Et puis, comme ils ont été vendus, ils vont tomber. Sous les balles et sous les flashes. Déjà, certains journalistes n’étaient pas bien fréquentables, savez-vous ? Ces photos serviront à une propagande immonde. Propre à défigurer leur combat, leur sacrifice. Propre à les faire passer pour des criminels, eux qui vont mourir pour la Liberté. À un tournant du film, on entend un officier nazi dire : « Il faut terroriser les terroristes… » Vous aussi, ça vous titille la mémoire, non ? Clin d’œil ? Raccourci historique ? Peu importe. Ce qui compte, c’est que nous nous en souvenions. Comme il importe que nous n’oubliions pas Manouchian, ni sa dernière lettre. Tiens, à propos, on n’a obligé personne à la lire aux petits enfants, celle-ci, et pourtant, elle en vaudrait le coup, cette supplique d’amour et d’humanité… Alors, ils vont mourir, sous les balles, dans un petit matin d’hiver, alors que les parisiens vivent presque normalement. Alors, ils meurent, et nous n’oublierons pas.

Juste un mot des acteurs, tous formidables, de Simon Abkarian, habité par Manouchian, à Virginie Ledoyen intense Mélinée, en passant par Robinson Stévenin, enfiévré, exalté Marcel Rajman, Grégoire Leprince-Ringuet, un petit lycéen tout de courage et d’amour filial, et puis bien sûr le trio fétiche de Guédiguian : Ariane Ascaride, Gérard Meylan et Jean-Pierre Darroussin, complètement à contre-emploi, c’est lui le flic et de loin pas le plus glorieux… L’histoire de Missak Manouchian et de ses camarades, on peut la retrouver tous les jours, si on veut. On monte au Père Lachaise. Là-haut, en face et pas bien loin du Mur des Fédérés, un monument tout simple porte gravés les premiers vers d’Aragon. Allez-y. C’est tout près. Et ça vaut le coup d’y aller, rien que pour dire que nous n’oublions pas qu’ici dans le patrie des Droits de l’Homme, les mots révolte et désobéissance ont un sens, même si beaucoup les ont un peu vite remisés au magasin des accessoires. L’Internationale résonne dans ce film, comme une piqûre de rappel aux combats ouvriers, d’il y a si peu encore…

brigitte blang

2) Interview de Robert Guédiguian qui présente le film et nous parle de l’expérience intéressante et inédite du Parti de Gauche

Lors de la sortie en salles de Lady Jane, en avril 2008, vous étiez en pleine préparation de l’Armée du crime. Vous nous aviez indiqué qu’il ne serait pas un film d’époque mais « un film d’aventure et d’amour » parce que « la reconstitution ne (vous intéressait) pas, le western et le personnage, si ». Vous êtes resté fidèle à cette intention de départ ?

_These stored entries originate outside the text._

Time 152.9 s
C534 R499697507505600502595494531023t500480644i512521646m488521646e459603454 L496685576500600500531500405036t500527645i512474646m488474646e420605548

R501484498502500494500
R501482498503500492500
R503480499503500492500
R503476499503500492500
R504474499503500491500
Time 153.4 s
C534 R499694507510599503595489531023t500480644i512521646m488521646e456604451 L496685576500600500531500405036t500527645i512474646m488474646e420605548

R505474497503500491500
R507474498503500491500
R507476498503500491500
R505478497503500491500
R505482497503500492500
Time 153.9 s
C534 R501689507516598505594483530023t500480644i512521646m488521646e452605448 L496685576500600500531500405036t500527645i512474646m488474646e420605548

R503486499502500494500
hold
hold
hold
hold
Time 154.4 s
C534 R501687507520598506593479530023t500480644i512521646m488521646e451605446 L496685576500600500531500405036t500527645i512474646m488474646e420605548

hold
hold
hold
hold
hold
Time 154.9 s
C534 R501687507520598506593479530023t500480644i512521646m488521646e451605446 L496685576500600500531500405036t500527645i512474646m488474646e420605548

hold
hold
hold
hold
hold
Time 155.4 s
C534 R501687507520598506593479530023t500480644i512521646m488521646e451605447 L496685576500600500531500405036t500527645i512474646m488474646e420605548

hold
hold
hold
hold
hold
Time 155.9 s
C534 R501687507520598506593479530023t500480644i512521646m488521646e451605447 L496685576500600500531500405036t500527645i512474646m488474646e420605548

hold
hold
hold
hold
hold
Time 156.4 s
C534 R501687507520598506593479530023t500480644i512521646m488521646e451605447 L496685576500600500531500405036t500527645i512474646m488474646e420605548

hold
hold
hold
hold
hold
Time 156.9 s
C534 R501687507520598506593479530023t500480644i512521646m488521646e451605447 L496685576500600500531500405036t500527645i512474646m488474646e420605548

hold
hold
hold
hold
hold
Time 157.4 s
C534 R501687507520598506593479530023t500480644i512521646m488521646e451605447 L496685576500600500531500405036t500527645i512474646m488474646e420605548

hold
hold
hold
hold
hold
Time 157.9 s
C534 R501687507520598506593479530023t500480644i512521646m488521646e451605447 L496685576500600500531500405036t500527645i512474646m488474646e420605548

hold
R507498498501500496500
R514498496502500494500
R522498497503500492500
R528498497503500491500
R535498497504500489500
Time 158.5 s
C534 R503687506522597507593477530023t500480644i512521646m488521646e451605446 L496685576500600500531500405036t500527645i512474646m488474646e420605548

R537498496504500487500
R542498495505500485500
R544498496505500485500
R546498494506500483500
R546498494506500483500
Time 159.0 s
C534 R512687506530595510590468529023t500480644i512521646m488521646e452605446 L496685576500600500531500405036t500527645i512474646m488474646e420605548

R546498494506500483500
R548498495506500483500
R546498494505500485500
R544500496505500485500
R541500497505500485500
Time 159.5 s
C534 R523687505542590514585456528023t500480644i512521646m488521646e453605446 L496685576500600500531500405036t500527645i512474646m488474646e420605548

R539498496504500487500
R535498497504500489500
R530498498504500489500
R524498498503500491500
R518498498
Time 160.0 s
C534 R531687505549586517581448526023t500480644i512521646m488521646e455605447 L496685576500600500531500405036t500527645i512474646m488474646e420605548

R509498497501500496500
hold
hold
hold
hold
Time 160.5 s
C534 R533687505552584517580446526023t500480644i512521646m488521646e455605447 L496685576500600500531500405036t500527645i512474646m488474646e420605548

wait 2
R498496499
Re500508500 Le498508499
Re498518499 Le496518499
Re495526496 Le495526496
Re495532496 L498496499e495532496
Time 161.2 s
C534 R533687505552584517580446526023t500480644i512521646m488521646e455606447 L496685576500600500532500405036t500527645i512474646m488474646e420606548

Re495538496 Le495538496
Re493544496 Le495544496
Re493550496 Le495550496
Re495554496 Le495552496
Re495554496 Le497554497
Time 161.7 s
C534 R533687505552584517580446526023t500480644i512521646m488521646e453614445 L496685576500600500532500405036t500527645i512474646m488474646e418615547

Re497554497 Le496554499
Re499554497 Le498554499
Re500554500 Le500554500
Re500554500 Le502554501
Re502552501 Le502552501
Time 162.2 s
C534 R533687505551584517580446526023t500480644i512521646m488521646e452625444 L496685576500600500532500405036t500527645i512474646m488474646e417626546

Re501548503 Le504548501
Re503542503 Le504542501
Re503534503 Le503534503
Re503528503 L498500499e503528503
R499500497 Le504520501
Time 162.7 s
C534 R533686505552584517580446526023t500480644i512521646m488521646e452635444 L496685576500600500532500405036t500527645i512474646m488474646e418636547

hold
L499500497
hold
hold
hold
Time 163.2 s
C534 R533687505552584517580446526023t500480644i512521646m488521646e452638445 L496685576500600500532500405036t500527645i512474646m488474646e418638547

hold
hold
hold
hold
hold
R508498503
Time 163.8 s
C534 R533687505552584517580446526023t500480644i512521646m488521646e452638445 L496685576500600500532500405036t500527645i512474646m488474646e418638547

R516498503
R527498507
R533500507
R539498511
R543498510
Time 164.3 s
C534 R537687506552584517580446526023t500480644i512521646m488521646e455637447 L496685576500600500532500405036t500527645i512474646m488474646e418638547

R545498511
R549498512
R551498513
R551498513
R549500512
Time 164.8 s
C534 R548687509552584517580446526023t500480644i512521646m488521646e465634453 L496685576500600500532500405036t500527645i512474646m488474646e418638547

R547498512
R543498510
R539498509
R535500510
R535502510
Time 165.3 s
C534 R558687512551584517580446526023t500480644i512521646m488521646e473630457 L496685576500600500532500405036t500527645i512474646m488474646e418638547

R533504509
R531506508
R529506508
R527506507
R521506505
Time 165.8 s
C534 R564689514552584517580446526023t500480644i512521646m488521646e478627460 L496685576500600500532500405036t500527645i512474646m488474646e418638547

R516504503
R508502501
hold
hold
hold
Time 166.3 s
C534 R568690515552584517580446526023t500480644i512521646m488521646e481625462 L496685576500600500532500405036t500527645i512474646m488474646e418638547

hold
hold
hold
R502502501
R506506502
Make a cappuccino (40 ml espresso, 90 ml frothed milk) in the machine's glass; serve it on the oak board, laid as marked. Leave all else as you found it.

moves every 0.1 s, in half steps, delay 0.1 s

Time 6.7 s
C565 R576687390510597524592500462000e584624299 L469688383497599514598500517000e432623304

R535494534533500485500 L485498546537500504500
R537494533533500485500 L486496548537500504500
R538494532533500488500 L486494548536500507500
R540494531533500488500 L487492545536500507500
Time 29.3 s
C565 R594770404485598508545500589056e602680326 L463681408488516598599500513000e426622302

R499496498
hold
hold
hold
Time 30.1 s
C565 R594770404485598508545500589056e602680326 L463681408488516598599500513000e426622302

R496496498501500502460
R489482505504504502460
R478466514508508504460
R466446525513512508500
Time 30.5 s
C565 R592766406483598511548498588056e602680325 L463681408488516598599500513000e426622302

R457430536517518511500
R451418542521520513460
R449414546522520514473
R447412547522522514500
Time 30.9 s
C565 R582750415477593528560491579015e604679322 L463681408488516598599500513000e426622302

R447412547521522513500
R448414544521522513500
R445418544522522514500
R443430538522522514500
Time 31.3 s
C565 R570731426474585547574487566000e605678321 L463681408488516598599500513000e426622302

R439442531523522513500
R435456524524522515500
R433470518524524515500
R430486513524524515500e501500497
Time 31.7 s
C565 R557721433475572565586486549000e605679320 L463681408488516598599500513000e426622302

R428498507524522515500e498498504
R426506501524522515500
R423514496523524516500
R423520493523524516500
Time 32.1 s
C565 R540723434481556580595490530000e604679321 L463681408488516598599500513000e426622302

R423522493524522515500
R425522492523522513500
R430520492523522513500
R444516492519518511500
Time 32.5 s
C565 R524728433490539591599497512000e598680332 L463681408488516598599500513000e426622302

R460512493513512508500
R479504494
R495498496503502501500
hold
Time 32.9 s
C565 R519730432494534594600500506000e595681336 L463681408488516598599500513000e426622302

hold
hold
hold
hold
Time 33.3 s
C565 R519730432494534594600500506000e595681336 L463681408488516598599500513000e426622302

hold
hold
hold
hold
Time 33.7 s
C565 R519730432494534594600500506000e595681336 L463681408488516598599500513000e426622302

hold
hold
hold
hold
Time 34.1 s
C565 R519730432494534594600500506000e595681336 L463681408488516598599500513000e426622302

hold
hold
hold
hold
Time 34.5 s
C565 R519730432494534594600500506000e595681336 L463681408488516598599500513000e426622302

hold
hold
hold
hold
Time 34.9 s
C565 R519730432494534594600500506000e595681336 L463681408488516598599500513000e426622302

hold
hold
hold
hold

Robert Guédiguian. Je crois que le résultat correspond à ces lignes de force que nous nous étions données. Il y a de l’aventure, de l’amour, de l’action. Pour moi, le plus important était le récit, pas la reconstitution pour elle-même. Je suis assez content de la manière dont nous nous en sommes sortis tous ensemble ; je ne crois pas qu’il y ait de contresens. Le piège réside dans la somme de travail accumulée. C’est tellement gros qu’il faut se retenir de la filmer. Il ne faut pas filmer le décor pour le décor mais il faut filmer l’action. Il faut être très luxueux et savoir renoncer à des choses pour lesquelles on a travaillé des heures et des heures. Par exemple, le plan dans lequel Mélinée et son jeune copain traversent une rue pour coller des papillons sur les murs a demandé cinq heures de préparation, un bus, dix Allemands, des vélos, coiffure et maquillage d’époque, mais tout cela se voit à peine à l’écran. Il faut « mettre en place » mais pas chercher « le » gros plan, sauf nécessité du récit. Donc très tôt, nous sommes partis dans cet esprit, et je suis content de la manière dont nous nous y sommes tenus. Je repense aux bandes-annonces des films américains de mon enfance : « De l’amour, de l’action… » ; il fallait que l’Armée du crime soit un film populaire.

Vous dites de votre film qu’il est « une légende d’aujourd’hui ». Qu’entendez-vous par là ?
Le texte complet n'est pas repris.